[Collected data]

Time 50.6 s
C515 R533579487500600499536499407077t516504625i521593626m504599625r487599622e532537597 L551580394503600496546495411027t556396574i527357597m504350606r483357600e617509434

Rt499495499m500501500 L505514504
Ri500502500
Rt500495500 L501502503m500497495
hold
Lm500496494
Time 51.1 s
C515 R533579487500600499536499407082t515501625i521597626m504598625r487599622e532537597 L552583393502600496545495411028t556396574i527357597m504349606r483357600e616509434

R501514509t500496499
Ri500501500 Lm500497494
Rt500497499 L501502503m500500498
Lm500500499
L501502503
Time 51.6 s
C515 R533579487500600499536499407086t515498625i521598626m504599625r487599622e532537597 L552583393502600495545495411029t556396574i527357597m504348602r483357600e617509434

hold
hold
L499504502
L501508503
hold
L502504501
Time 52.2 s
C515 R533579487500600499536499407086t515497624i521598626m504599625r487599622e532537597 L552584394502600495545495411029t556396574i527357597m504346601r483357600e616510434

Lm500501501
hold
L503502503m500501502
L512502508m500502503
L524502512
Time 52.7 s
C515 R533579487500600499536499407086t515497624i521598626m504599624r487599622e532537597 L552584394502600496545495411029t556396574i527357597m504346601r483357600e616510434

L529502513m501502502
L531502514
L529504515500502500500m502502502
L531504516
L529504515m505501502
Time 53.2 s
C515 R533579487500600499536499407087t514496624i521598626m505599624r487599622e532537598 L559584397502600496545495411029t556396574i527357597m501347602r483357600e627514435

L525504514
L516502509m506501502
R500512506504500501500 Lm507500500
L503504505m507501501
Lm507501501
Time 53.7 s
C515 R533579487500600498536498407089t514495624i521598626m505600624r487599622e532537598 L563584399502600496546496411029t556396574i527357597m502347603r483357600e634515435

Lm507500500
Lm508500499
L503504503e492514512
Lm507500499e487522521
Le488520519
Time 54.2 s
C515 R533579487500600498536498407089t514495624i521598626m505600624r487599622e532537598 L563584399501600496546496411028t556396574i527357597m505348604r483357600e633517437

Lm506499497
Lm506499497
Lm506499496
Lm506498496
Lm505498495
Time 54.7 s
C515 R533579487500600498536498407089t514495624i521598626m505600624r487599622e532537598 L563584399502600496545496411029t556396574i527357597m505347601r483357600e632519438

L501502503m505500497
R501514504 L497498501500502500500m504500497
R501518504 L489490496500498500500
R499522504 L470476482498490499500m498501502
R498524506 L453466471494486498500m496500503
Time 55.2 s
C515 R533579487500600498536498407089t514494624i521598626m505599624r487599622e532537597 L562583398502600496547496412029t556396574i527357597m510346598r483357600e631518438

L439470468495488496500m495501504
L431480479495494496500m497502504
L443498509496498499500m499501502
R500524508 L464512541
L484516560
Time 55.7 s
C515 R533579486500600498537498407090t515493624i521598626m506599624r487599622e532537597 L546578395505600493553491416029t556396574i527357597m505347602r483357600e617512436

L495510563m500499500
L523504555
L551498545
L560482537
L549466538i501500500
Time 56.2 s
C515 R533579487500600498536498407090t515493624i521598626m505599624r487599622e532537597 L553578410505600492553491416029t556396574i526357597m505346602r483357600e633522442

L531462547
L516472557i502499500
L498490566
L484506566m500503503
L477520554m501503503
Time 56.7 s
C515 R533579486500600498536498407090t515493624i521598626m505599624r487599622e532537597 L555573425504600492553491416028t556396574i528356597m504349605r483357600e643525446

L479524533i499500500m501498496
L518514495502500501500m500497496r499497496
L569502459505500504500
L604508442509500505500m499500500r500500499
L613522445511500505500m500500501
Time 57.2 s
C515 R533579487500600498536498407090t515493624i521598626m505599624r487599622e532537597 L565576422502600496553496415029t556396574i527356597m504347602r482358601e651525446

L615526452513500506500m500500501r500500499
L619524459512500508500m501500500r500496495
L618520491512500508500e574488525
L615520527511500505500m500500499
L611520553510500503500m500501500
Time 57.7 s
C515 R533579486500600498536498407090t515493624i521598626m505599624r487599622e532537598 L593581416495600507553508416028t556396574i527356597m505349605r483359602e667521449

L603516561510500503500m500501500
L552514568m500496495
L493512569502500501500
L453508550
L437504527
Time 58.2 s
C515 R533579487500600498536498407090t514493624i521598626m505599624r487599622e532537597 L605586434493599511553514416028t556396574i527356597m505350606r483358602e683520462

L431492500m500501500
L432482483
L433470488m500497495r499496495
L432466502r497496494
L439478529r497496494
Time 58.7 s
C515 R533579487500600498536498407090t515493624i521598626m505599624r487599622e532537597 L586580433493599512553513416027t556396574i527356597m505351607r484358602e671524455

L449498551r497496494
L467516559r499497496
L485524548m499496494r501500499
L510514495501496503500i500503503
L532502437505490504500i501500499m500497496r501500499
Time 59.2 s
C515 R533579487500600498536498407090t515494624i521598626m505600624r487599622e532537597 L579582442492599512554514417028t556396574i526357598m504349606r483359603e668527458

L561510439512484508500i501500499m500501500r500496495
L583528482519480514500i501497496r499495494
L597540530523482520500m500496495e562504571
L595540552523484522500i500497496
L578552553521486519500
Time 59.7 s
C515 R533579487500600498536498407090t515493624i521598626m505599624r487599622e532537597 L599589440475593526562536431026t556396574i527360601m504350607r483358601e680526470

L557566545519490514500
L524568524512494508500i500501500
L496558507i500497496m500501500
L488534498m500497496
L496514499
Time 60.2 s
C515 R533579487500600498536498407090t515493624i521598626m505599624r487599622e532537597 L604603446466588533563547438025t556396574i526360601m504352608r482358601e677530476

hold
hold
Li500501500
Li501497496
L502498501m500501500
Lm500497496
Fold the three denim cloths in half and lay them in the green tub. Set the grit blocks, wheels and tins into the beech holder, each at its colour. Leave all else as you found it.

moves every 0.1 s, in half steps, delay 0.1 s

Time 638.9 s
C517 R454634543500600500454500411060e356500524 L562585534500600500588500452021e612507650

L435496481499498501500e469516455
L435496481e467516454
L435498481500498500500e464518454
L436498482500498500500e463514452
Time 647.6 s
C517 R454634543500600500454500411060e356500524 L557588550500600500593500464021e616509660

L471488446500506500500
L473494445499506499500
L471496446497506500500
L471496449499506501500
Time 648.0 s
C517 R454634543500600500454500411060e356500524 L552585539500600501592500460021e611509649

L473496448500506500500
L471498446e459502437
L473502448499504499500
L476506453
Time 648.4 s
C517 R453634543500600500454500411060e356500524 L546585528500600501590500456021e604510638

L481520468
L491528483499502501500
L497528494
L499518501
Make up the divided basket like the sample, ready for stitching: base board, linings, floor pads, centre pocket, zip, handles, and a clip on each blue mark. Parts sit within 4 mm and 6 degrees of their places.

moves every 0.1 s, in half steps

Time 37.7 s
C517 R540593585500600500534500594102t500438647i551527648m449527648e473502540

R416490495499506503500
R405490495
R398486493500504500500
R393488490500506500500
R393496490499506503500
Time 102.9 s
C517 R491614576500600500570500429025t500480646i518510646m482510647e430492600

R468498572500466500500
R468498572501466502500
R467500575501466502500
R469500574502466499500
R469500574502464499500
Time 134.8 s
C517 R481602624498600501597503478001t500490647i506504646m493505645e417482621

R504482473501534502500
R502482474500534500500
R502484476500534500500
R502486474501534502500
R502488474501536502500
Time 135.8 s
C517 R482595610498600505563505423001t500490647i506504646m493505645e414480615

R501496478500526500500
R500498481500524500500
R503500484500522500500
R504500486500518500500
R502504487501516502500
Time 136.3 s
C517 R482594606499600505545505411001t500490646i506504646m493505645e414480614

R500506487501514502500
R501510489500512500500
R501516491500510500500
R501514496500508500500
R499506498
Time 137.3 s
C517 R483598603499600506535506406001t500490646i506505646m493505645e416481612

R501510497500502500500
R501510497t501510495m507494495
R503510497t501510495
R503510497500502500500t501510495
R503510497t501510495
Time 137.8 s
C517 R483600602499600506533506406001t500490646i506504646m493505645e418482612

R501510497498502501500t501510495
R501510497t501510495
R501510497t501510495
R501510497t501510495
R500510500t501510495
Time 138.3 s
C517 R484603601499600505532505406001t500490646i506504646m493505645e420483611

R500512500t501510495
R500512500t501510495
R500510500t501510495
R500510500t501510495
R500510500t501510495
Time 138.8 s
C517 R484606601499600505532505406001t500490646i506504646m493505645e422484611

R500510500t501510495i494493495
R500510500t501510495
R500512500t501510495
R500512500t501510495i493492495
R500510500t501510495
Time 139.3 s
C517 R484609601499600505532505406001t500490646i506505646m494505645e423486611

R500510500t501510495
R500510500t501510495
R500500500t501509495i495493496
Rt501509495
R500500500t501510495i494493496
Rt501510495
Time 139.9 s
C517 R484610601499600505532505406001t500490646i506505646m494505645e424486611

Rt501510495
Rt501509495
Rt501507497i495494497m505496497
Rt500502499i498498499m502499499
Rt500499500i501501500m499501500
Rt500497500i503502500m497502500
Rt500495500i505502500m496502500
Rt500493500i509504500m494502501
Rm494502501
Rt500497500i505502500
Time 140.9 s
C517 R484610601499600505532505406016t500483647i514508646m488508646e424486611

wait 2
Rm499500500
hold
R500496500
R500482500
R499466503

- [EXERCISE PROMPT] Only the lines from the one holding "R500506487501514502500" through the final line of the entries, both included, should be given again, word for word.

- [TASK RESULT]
R500506487501514502500
R501510489500512500500
R501516491500510500500
R501514496500508500500
R499506498
Time 137.3 s
C517 R483598603499600506535506406001t500490646i506505646m493505645e416481612

R501510497500502500500
R501510497t501510495m507494495
R503510497t501510495
R503510497500502500500t501510495
R503510497t501510495
Time 137.8 s
C517 R483600602499600506533506406001t500490646i506504646m493505645e418482612

R501510497498502501500t501510495
R501510497t501510495
R501510497t501510495
R501510497t501510495
R500510500t501510495
Time 138.3 s
C517 R484603601499600505532505406001t500490646i506504646m493505645e420483611

R500512500t501510495
R500512500t501510495
R500510500t501510495
R500510500t501510495
R500510500t501510495
Time 138.8 s
C517 R484606601499600505532505406001t500490646i506504646m493505645e422484611

R500510500t501510495i494493495
R500510500t501510495
R500512500t501510495
R500512500t501510495i493492495
R500510500t501510495
Time 139.3 s
C517 R484609601499600505532505406001t500490646i506505646m494505645e423486611

R500510500t501510495
R500510500t501510495
R500500500t501509495i495493496
Rt501509495
R500500500t501510495i494493496
Rt501510495
Time 139.9 s
C517 R484610601499600505532505406001t500490646i506505646m494505645e424486611

Rt501510495
Rt501509495
Rt501507497i495494497m505496497
Rt500502499i498498499m502499499
Rt500499500i501501500m499501500
Rt500497500i503502500m497502500
Rt500495500i505502500m496502500
Rt500493500i509504500m494502501
Rm494502501
Rt500497500i505502500
Time 140.9 s
C517 R484610601499600505532505406016t500483647i514508646m488508646e424486611

wait 2
Rm499500500
hold
R500496500
R500482500
R499466503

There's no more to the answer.